Although it is uncertain at this moment whether these are live virus or just RNA fragments, this finding could raise a concern on the isolation policy for the COVID-19 patients, particularly during the recovery phase.
Although our focus was on SARS-CoV-2 shedding in fecal samples of children, similar persistent viral RNA shedding is reported in adults (15,16). A retrospective cohort of COVID-19 in China identified SARS-CoV-2 RNA in the stools of 59% of patients, with a similarly longer duration of shedding in stools than in the respiratory samples and peak RNA loads that occurred later in stools than in respiratory samples (17).
Our findings should be interpreted with caution. This is a preliminary review of case series on fecal SARS-CoV-2 transmission, with findings based on hospitalized children who typically have a high viral load. Fecal RNA shedding from asymptomatic children who did not require medical care is still unknown. Limited evidence exists on whether SARS-CoV-2 RNA shedding from stools is infectious and whether fecal viral shedding plays a role in the dissemination of infection.

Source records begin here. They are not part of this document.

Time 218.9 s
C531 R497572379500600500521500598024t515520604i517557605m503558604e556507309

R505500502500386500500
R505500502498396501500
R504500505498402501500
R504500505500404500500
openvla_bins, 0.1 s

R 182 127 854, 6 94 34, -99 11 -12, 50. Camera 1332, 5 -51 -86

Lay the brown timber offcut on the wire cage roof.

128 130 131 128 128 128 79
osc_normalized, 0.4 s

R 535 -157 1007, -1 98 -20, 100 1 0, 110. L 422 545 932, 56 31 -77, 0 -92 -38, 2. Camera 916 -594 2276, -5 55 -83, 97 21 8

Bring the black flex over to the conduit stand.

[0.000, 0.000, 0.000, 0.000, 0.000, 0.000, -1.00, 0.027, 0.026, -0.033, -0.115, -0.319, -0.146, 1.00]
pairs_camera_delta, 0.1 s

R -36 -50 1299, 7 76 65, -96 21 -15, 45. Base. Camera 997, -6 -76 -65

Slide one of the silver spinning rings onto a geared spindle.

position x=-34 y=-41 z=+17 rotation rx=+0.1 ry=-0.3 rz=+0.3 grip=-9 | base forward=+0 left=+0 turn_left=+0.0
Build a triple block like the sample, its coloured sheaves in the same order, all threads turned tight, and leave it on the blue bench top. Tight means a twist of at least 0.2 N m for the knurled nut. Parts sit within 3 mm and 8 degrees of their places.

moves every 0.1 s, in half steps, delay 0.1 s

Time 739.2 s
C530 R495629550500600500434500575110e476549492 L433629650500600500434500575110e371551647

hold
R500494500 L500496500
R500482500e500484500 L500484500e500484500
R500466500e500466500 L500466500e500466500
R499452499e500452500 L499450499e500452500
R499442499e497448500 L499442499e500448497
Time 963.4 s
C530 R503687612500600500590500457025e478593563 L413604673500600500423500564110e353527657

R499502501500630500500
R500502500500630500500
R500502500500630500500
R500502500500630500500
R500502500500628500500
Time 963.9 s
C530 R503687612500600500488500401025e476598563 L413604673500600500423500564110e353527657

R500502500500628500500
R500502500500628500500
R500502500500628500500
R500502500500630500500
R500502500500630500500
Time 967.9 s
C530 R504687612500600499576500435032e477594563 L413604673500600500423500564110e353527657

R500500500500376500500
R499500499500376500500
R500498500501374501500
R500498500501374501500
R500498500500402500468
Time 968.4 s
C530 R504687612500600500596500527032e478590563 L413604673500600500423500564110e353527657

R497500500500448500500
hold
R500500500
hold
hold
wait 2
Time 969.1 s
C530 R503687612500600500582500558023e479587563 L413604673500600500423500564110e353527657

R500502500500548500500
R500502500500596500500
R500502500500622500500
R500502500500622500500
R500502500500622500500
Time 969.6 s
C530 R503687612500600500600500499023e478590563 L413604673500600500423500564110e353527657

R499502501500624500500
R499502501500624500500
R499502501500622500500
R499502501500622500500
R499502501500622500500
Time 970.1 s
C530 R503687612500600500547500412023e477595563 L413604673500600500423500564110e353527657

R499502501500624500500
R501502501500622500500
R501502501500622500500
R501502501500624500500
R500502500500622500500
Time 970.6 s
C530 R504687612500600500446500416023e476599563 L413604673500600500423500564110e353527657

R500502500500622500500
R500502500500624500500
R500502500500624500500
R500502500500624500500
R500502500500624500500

In summary, as SARS-CoV-2 RNA shedding seems to be present in feces for a longer time than in respiratory samples. Although fecal SARS-CoV-2 presence in feces does not confirm its transmissibility, the rapid and prolific spread of the COVID-19 disease worldwide indicates other transmission routes are also plausible. More evidence of SARS-CoV-2 RNA in stools is necessary to determine its longer-term patterns of fecal excretion and whether asymptomatic and mildly ill individuals have persistence of fecal viral shedding.